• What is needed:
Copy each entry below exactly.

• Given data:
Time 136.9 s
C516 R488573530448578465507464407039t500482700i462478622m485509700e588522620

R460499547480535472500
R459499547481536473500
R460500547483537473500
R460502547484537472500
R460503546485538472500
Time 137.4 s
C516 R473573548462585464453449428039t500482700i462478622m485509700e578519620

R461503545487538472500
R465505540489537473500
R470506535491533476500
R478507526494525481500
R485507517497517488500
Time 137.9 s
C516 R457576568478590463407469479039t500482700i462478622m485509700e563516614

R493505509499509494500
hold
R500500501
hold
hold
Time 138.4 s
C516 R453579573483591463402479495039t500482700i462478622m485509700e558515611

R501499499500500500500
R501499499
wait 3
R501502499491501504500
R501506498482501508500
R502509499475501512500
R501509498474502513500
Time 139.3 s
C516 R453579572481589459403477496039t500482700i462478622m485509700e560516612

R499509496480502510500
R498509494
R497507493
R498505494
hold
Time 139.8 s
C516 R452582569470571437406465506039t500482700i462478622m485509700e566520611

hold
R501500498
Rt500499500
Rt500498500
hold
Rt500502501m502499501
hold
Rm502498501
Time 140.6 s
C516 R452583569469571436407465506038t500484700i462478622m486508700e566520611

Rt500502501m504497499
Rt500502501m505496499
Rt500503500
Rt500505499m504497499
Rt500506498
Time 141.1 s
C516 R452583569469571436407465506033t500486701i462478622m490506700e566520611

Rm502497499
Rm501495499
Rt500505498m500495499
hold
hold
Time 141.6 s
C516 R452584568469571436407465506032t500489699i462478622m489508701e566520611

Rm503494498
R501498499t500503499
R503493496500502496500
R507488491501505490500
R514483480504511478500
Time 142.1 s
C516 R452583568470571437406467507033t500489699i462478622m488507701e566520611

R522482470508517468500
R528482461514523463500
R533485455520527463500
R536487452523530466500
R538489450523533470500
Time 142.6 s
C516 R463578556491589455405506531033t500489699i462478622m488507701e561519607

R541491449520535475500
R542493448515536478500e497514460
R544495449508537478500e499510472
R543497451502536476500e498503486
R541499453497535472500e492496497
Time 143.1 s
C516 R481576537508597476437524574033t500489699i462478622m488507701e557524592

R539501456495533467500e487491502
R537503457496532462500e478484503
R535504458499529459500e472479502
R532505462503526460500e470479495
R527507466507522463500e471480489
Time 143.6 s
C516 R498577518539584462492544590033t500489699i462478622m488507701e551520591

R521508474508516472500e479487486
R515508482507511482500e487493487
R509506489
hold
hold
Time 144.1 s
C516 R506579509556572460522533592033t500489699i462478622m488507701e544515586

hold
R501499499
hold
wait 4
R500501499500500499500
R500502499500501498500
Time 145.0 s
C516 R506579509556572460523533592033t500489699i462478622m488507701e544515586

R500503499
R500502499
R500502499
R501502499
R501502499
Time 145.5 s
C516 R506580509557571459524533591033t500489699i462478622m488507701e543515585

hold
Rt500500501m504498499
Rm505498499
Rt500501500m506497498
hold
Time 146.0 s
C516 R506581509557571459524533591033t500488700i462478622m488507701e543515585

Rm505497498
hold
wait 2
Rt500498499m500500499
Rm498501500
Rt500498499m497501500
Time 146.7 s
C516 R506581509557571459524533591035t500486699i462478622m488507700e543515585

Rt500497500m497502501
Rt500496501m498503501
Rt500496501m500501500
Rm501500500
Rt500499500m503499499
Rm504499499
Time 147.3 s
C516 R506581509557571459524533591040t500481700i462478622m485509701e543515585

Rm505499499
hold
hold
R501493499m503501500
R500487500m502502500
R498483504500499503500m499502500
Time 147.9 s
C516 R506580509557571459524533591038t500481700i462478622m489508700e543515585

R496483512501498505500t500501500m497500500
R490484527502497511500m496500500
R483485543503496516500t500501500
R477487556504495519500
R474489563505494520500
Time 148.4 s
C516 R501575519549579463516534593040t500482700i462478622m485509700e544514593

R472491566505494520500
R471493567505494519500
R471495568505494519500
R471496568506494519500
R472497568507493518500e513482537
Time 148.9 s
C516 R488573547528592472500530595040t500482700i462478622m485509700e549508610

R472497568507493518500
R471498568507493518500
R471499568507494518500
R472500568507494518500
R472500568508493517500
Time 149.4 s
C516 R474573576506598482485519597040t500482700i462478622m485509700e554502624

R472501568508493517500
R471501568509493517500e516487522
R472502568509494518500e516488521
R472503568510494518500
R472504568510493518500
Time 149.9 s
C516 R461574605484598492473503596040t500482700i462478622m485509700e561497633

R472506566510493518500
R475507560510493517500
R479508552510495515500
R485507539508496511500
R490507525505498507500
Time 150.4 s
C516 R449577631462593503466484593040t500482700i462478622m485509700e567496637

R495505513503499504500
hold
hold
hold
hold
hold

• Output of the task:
Time 136.9 s
C516 R488573530448578465507464407039t500482700i462478622m485509700e588522620

R460499547480535472500
R459499547481536473500
R460500547483537473500
R460502547484537472500
R460503546485538472500
Time 137.4 s
C516 R473573548462585464453449428039t500482700i462478622m485509700e578519620

R461503545487538472500
R465505540489537473500
R470506535491533476500
R478507526494525481500
R485507517497517488500
Time 137.9 s
C516 R457576568478590463407469479039t500482700i462478622m485509700e563516614

R493505509499509494500
hold
R500500501
hold
hold
Time 138.4 s
C516 R453579573483591463402479495039t500482700i462478622m485509700e558515611

R501499499500500500500
R501499499
wait 3
R501502499491501504500
R501506498482501508500
R502509499475501512500
R501509498474502513500
Time 139.3 s
C516 R453579572481589459403477496039t500482700i462478622m485509700e560516612

R499509496480502510500
R498509494
R497507493
R498505494
hold
Time 139.8 s
C516 R452582569470571437406465506039t500482700i462478622m485509700e566520611

hold
R501500498
Rt500499500
Rt500498500
hold
Rt500502501m502499501
hold
Rm502498501
Time 140.6 s
C516 R452583569469571436407465506038t500484700i462478622m486508700e566520611

Rt500502501m504497499
Rt500502501m505496499
Rt500503500
Rt500505499m504497499
Rt500506498
Time 141.1 s
C516 R452583569469571436407465506033t500486701i462478622m490506700e566520611

Rm502497499
Rm501495499
Rt500505498m500495499
hold
hold
Time 141.6 s
C516 R452584568469571436407465506032t500489699i462478622m489508701e566520611

Rm503494498
R501498499t500503499
R503493496500502496500
R507488491501505490500
R514483480504511478500
Time 142.1 s
C516 R452583568470571437406467507033t500489699i462478622m488507701e566520611

R522482470508517468500
R528482461514523463500
R533485455520527463500
R536487452523530466500
R538489450523533470500
Time 142.6 s
C516 R463578556491589455405506531033t500489699i462478622m488507701e561519607

R541491449520535475500
R542493448515536478500e497514460
R544495449508537478500e499510472
R543497451502536476500e498503486
R541499453497535472500e492496497
Time 143.1 s
C516 R481576537508597476437524574033t500489699i462478622m488507701e557524592

R539501456495533467500e487491502
R537503457496532462500e478484503
R535504458499529459500e472479502
R532505462503526460500e470479495
R527507466507522463500e471480489
Time 143.6 s
C516 R498577518539584462492544590033t500489699i462478622m488507701e551520591

R521508474508516472500e479487486
R515508482507511482500e487493487
R509506489
hold
hold
Time 144.1 s
C516 R506579509556572460522533592033t500489699i462478622m488507701e544515586

hold
R501499499
hold
wait 4
R500501499500500499500
R500502499500501498500
Time 145.0 s
C516 R506579509556572460523533592033t500489699i462478622m488507701e544515586

R500503499
R500502499
R500502499
R501502499
R501502499
Time 145.5 s
C516 R506580509557571459524533591033t500489699i462478622m488507701e543515585

hold
Rt500500501m504498499
Rm505498499
Rt500501500m506497498
hold
Time 146.0 s
C516 R506581509557571459524533591033t500488700i462478622m488507701e543515585

Rm505497498
hold
wait 2
Rt500498499m500500499
Rm498501500
Rt500498499m497501500
Time 146.7 s
C516 R506581509557571459524533591035t500486699i462478622m488507700e543515585

Rt500497500m497502501
Rt500496501m498503501
Rt500496501m500501500
Rm501500500
Rt500499500m503499499
Rm504499499
Time 147.3 s
C516 R506581509557571459524533591040t500481700i462478622m485509701e543515585

Rm505499499
hold
hold
R501493499m503501500
R500487500m502502500
R498483504500499503500m499502500
Time 147.9 s
C516 R506580509557571459524533591038t500481700i462478622m489508700e543515585

R496483512501498505500t500501500m497500500
R490484527502497511500m496500500
R483485543503496516500t500501500
R477487556504495519500
R474489563505494520500
Time 148.4 s
C516 R501575519549579463516534593040t500482700i462478622m485509700e544514593

R472491566505494520500
R471493567505494519500
R471495568505494519500
R471496568506494519500
R472497568507493518500e513482537
Time 148.9 s
C516 R488573547528592472500530595040t500482700i462478622m485509700e549508610

R472497568507493518500
R471498568507493518500
R471499568507494518500
R472500568507494518500
R472500568508493517500
Time 149.4 s
C516 R474573576506598482485519597040t500482700i462478622m485509700e554502624

R472501568508493517500
R471501568509493517500e516487522
R472502568509494518500e516488521
R472503568510494518500
R472504568510493518500
Time 149.9 s
C516 R461574605484598492473503596040t500482700i462478622m485509700e561497633

R472506566510493518500
R475507560510493517500
R479508552510495515500
R485507539508496511500
R490507525505498507500
Time 150.4 s
C516 R449577631462593503466484593040t500482700i462478622m485509700e567496637

R495505513503499504500
hold
hold
hold
hold
hold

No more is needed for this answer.